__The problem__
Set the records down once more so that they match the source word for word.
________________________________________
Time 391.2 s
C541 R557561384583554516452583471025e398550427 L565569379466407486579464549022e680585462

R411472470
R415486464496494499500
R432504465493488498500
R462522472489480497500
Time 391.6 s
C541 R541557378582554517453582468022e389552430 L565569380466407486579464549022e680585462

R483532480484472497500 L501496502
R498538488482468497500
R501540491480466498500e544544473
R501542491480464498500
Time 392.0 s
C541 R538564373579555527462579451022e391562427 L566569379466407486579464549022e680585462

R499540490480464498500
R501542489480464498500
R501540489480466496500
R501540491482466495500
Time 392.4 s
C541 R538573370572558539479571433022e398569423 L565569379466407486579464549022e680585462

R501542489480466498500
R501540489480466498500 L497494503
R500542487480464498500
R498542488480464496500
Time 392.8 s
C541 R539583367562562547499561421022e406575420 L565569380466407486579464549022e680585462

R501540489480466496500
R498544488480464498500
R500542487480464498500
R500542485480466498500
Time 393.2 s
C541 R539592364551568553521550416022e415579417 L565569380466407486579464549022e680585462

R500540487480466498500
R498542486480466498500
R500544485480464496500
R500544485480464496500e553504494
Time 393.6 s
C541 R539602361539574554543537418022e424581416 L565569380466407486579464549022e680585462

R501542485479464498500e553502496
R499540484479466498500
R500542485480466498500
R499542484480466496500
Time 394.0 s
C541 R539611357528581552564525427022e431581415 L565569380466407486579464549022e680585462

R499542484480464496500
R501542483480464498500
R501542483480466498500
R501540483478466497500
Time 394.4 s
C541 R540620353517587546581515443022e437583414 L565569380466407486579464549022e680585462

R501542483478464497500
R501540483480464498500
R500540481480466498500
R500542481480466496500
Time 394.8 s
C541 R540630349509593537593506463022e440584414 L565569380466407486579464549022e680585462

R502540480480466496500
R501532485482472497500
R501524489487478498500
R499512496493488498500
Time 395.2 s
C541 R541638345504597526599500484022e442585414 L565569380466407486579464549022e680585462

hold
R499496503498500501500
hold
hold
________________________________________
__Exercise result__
Time 391.2 s
C541 R557561384583554516452583471025e398550427 L565569379466407486579464549022e680585462

R411472470
R415486464496494499500
R432504465493488498500
R462522472489480497500
Time 391.6 s
C541 R541557378582554517453582468022e389552430 L565569380466407486579464549022e680585462

R483532480484472497500 L501496502
R498538488482468497500
R501540491480466498500e544544473
R501542491480464498500
Time 392.0 s
C541 R538564373579555527462579451022e391562427 L566569379466407486579464549022e680585462

R499540490480464498500
R501542489480464498500
R501540489480466496500
R501540491482466495500
Time 392.4 s
C541 R538573370572558539479571433022e398569423 L565569379466407486579464549022e680585462

R501542489480466498500
R501540489480466498500 L497494503
R500542487480464498500
R498542488480464496500
Time 392.8 s
C541 R539583367562562547499561421022e406575420 L565569380466407486579464549022e680585462

R501540489480466496500
R498544488480464498500
R500542487480464498500
R500542485480466498500
Time 393.2 s
C541 R539592364551568553521550416022e415579417 L565569380466407486579464549022e680585462

R500540487480466498500
R498542486480466498500
R500544485480464496500
R500544485480464496500e553504494
Time 393.6 s
C541 R539602361539574554543537418022e424581416 L565569380466407486579464549022e680585462

R501542485479464498500e553502496
R499540484479466498500
R500542485480466498500
R499542484480466496500
Time 394.0 s
C541 R539611357528581552564525427022e431581415 L565569380466407486579464549022e680585462

R499542484480464496500
R501542483480464498500
R501542483480466498500
R501540483478466497500
Time 394.4 s
C541 R540620353517587546581515443022e437583414 L565569380466407486579464549022e680585462

R501542483478464497500
R501540483480464498500
R500540481480466498500
R500542481480466496500
Time 394.8 s
C541 R540630349509593537593506463022e440584414 L565569380466407486579464549022e680585462

R502540480480466496500
R501532485482472497500
R501524489487478498500
R499512496493488498500
Time 395.2 s
C541 R541638345504597526599500484022e442585414 L565569380466407486579464549022e680585462

hold
R499496503498500501500
hold
hold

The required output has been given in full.